Due to missing data, n for unadjusted models ranges from 13,339 to 13,863.
Adjusted for all listed variables; n = 13,038
Among the subset of respondents not up-to-date with colonoscopy (within the preceding 10 years). Due to missing data, n for unadjusted models ranges from 5,539 to 5,801.
Among the subset of respondents not up-to-date with colonoscopy (within the preceding 10 years) and adjusted for all listed variables; n = 5,387
Includes respondents who were divorced, separated, never married, or a partner of an unmarried couple
Includes respondents with masters, doctoral or advanced professional degrees
Includes respondents employed for wages and self employed
Includes students, homemakers, and respondents unable to work, or out of work
Body Mass Index is calculated as weight in kilograms/(height in meters)2
Health care coverage includes health insurance, prepaid plans such as HMOs, or government plans such as Medicare or Medical Assistance
Family history of CRC is defined as a reported history of a diagnosis of colon cancer in a first degree relative (parent, sibling or child)
A similar analysis examining reported recommendations for FOBT in the past year was performed among respondents not up-to-date with colonoscopy (n=5,801). The proportions of whites and blacks who reported recommendations for FOBT were similar at each survey year, and in all years combined (Figure 2). These proportions declined over time for both races. For whites, the proportion reporting recommendations for FOBT decreased significantly, from 37% in 2002 to 24% in 2008 (p<0.001); for blacks, the proportion reporting recommendations for FOBT decreased from 36% in 2002 to 28% in 2008, a marginally significant decrease (p=0.05). The racial difference in reporting recommendations for FOBT was not significant at any survey (p>0.30 for each), or in all years combined (p=0.24, OR 0.90, 95% CI 0.75–1.10 for adjusted model). Significant predictors of reporting recommendations for FOBT in the past year included college education, obese BMI, health care coverage, and more recent routine check-up.
Discussion
In this large study of non-institutionalized Maryland residents age 50 years or older, blacks were significantly less likely than whites to report ever receiving provider recommendations for colonoscopy/sigmoidoscopy, but there was no significant racial difference in reporting recommendations for FOBT in the past year. Prior studies have differed in their results, with Klabunde, et al. (2006) finding whites more likely than blacks to report physician recommendations for both colonoscopy/sigmoidoscopy and FOBT, whereas other studies found no difference between black and white respondents in reporting counseling about CRC screening tests (Wee, et al., 2005; Burgess, et al., 2010; Shokar, et al., 2006).
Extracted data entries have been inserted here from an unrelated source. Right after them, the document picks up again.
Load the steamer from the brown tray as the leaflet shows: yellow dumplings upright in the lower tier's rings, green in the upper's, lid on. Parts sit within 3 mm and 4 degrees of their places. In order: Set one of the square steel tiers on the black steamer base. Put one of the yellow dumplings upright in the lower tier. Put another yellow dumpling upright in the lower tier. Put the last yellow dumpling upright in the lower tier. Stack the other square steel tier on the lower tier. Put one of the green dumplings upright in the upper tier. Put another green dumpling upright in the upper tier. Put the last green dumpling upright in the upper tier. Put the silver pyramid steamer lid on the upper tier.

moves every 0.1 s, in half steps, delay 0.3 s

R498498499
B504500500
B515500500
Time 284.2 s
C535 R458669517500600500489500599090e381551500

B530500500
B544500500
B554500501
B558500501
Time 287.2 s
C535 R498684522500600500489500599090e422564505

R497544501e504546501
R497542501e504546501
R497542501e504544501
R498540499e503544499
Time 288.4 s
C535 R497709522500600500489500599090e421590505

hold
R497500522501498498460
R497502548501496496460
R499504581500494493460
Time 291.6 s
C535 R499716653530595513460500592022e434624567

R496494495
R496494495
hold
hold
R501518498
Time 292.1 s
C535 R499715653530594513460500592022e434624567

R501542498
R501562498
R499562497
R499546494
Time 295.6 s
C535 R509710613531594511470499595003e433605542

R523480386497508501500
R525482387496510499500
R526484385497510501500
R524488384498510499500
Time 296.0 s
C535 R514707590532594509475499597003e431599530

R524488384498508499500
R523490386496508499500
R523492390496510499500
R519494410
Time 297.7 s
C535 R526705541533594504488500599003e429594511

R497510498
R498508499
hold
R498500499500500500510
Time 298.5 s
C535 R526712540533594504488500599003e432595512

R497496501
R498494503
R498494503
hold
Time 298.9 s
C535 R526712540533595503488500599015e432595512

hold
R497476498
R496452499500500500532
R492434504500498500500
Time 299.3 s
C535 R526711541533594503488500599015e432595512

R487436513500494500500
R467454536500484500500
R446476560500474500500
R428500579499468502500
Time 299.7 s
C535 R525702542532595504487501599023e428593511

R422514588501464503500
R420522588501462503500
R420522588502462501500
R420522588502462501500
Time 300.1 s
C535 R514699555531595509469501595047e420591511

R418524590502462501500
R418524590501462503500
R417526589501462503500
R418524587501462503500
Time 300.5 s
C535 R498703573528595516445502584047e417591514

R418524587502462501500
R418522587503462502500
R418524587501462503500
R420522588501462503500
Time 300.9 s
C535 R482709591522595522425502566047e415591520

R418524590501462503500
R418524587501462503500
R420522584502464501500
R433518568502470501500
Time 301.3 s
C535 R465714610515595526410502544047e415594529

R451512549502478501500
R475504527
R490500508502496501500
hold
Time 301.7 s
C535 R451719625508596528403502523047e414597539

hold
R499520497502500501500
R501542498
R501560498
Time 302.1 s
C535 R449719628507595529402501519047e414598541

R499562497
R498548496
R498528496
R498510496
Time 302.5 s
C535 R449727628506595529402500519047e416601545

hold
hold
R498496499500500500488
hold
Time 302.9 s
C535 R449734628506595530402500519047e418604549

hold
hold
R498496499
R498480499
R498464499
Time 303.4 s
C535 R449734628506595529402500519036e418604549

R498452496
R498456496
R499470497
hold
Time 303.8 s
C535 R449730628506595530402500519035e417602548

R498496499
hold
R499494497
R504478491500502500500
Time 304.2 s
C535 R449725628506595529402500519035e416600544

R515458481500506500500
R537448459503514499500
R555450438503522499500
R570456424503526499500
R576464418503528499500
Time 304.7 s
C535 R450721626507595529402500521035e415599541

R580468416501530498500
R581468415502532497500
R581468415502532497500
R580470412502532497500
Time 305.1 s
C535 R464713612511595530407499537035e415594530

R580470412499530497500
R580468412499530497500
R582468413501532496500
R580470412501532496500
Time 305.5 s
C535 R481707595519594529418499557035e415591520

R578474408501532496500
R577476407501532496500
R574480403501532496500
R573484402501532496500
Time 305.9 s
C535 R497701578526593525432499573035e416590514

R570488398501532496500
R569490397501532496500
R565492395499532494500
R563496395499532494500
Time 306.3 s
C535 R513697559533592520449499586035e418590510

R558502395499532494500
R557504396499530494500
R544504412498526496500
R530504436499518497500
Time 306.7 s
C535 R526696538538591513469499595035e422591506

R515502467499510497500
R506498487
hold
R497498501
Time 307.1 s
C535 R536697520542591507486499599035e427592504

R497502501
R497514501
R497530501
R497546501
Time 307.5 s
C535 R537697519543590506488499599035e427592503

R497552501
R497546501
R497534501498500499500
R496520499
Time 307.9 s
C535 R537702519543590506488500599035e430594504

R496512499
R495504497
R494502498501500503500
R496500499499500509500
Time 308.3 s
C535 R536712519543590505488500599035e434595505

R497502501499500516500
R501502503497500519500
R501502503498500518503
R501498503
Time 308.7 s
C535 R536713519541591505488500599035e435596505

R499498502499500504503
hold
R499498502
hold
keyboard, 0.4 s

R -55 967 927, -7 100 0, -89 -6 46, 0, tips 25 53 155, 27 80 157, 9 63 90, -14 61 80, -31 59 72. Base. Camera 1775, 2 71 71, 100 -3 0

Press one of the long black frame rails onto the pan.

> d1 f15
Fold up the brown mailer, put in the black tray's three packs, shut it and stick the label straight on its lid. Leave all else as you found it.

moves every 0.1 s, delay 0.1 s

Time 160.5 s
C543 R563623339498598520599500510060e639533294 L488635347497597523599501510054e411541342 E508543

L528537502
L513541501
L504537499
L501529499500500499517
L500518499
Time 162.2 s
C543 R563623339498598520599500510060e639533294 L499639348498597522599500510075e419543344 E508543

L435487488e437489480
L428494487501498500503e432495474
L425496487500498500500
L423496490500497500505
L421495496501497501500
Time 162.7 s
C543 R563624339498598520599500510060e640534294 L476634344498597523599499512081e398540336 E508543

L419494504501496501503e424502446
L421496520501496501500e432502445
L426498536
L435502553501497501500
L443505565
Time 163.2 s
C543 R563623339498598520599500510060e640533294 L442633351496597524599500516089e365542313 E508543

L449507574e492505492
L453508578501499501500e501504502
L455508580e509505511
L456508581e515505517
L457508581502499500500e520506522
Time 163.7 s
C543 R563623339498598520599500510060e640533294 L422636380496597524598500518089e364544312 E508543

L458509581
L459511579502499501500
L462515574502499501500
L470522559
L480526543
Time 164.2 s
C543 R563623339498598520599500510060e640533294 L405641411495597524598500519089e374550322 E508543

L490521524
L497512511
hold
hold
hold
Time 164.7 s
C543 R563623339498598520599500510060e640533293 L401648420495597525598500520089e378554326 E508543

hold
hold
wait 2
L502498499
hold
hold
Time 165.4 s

Results from these studies and the current study may have differed due to the populations studied. Although Wee et al. (2005) used results from a nationally generalizable survey of US households, the other studies were performed in more selective populations (i.e., Medicare consumers in North and South Carolina (Klabunde, et al., 2006), patients from 24 VA medical facilities (Burgess, et al., 2010), and patients from a primary care clinic (Shokar, et al., 2006)). The racial disparity in recommendations for colonoscopy/sigmoidoscopy in the current study could also result from differences in health care access, which are recognized to contribute to health care disparities (Smedley, et al., 2003). However, health care access may not fully explain this disparity, as results adjusted for health care access variables (health care coverage and time since last check-up) were almost identical to unadjusted results. Differences in provider performance or patient behavior may also explain the observed racial disparity. For example, patients who visit providers mainly for acute illness are unlikely to have preventive care discussed. Thus, if this pattern is more common among blacks, a racial disparity in screening recommendations would result.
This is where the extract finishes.